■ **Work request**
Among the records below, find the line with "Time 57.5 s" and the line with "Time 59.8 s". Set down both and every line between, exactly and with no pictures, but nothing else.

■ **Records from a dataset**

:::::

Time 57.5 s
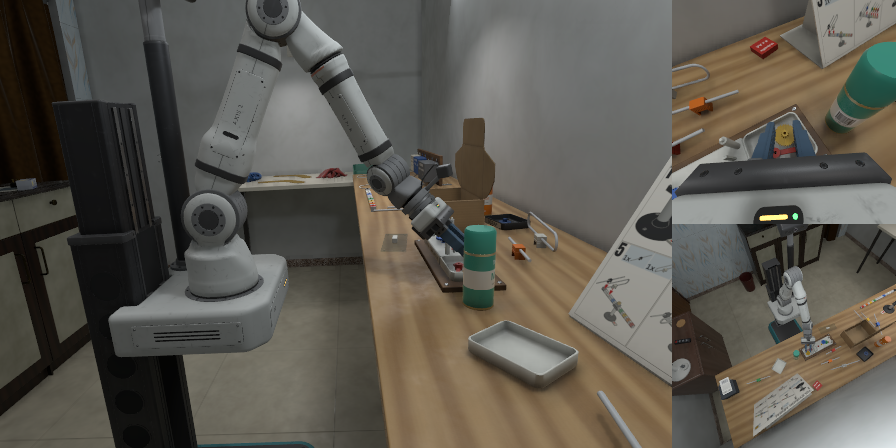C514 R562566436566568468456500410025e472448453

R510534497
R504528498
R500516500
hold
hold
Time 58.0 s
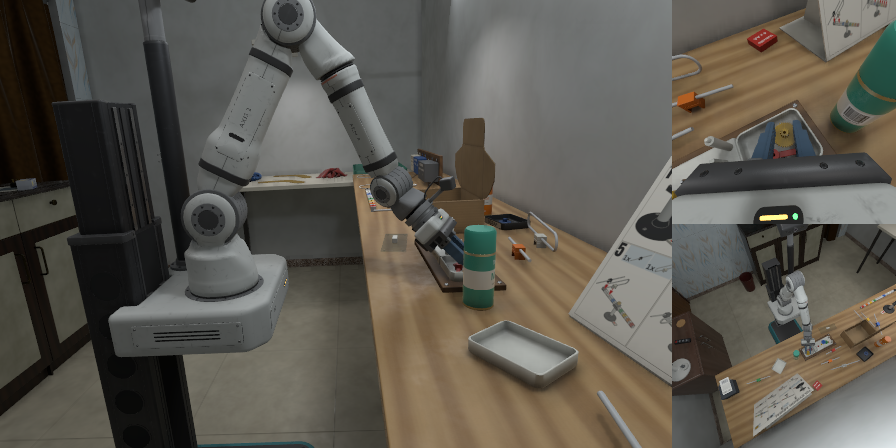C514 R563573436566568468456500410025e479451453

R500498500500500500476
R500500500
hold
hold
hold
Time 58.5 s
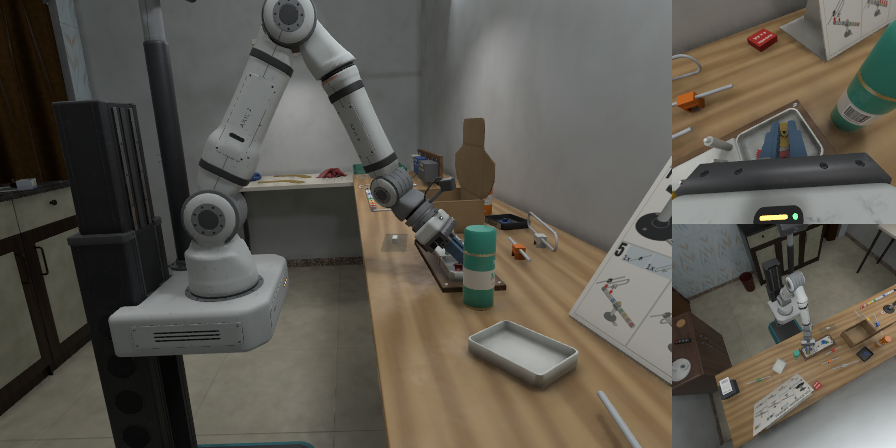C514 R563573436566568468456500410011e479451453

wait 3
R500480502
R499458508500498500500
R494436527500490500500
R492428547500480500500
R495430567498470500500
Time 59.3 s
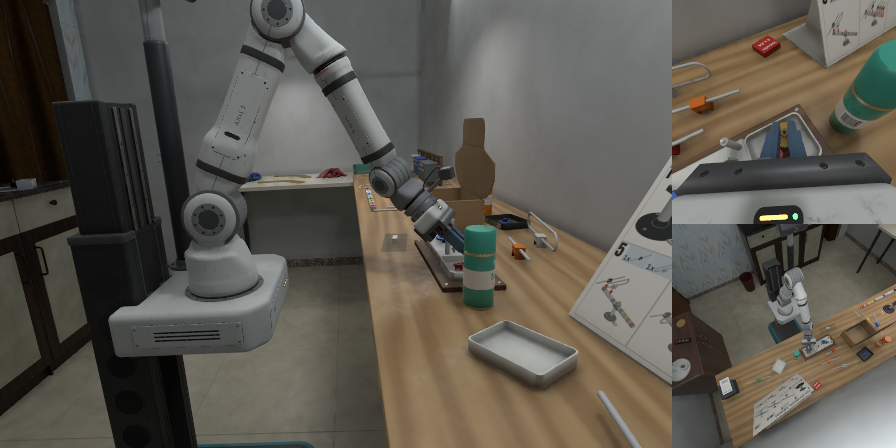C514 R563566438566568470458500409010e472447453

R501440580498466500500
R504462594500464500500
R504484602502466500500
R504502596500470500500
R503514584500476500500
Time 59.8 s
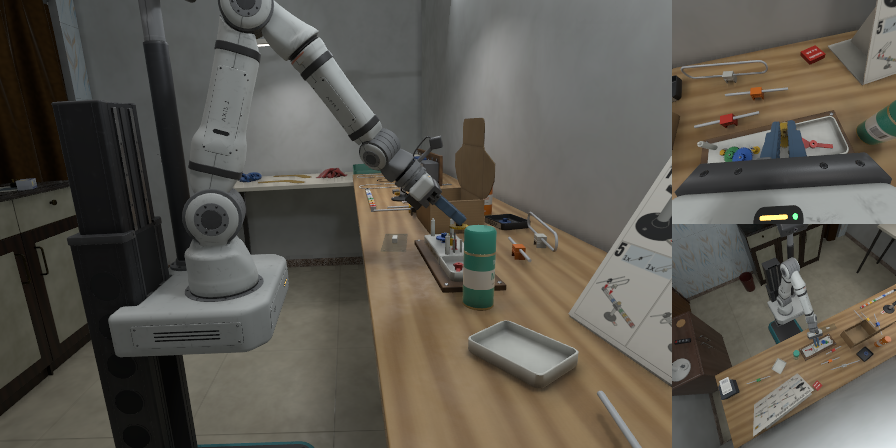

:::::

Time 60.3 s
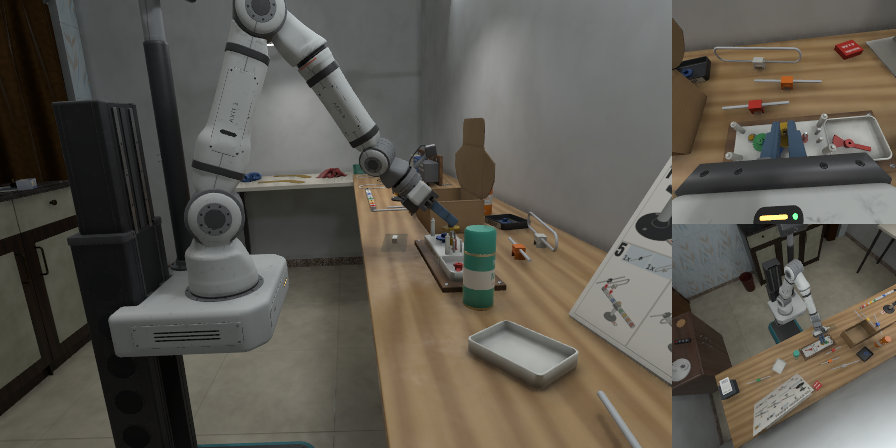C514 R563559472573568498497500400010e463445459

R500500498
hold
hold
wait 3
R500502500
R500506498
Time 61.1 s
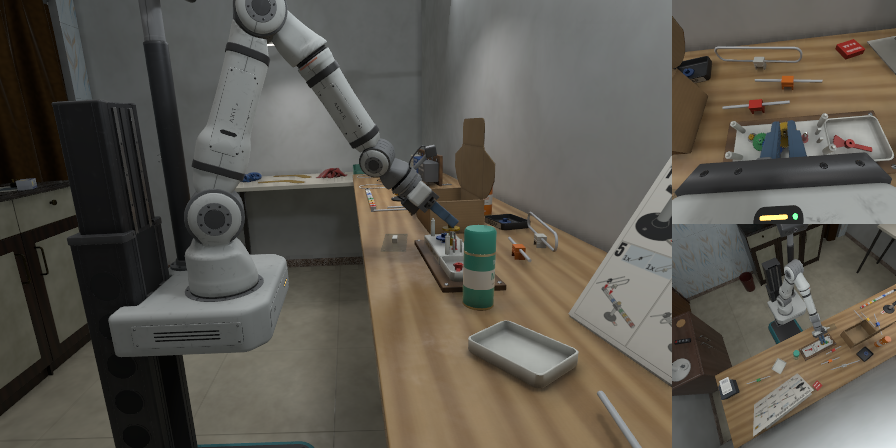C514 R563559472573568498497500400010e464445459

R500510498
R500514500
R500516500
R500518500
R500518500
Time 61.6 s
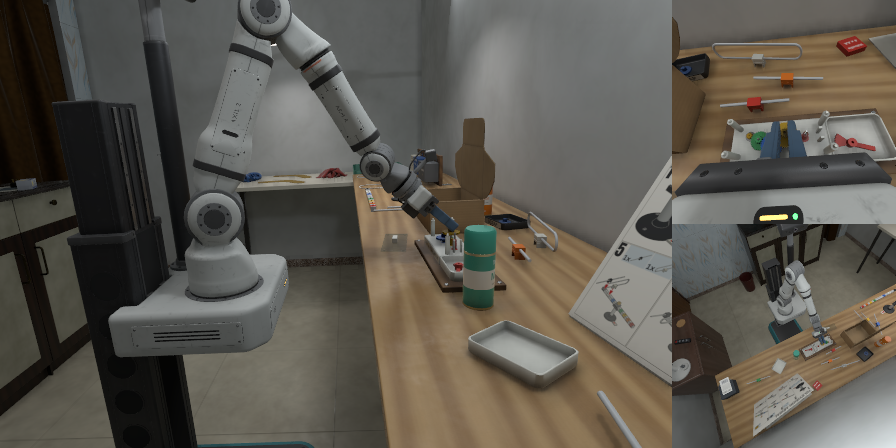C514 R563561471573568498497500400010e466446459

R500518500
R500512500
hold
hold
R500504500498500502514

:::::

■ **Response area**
Time 57.5 s
C514 R562566436566568468456500410025e472448453

R510534497
R504528498
R500516500
hold
hold
Time 58.0 s
C514 R563573436566568468456500410025e479451453

R500498500500500500476
R500500500
hold
hold
hold
Time 58.5 s
C514 R563573436566568468456500410011e479451453

wait 3
R500480502
R499458508500498500500
R494436527500490500500
R492428547500480500500
R495430567498470500500
Time 59.3 s
C514 R563566438566568470458500409010e472447453

R501440580498466500500
R504462594500464500500
R504484602502466500500
R504502596500470500500
R503514584500476500500
Time 59.8 s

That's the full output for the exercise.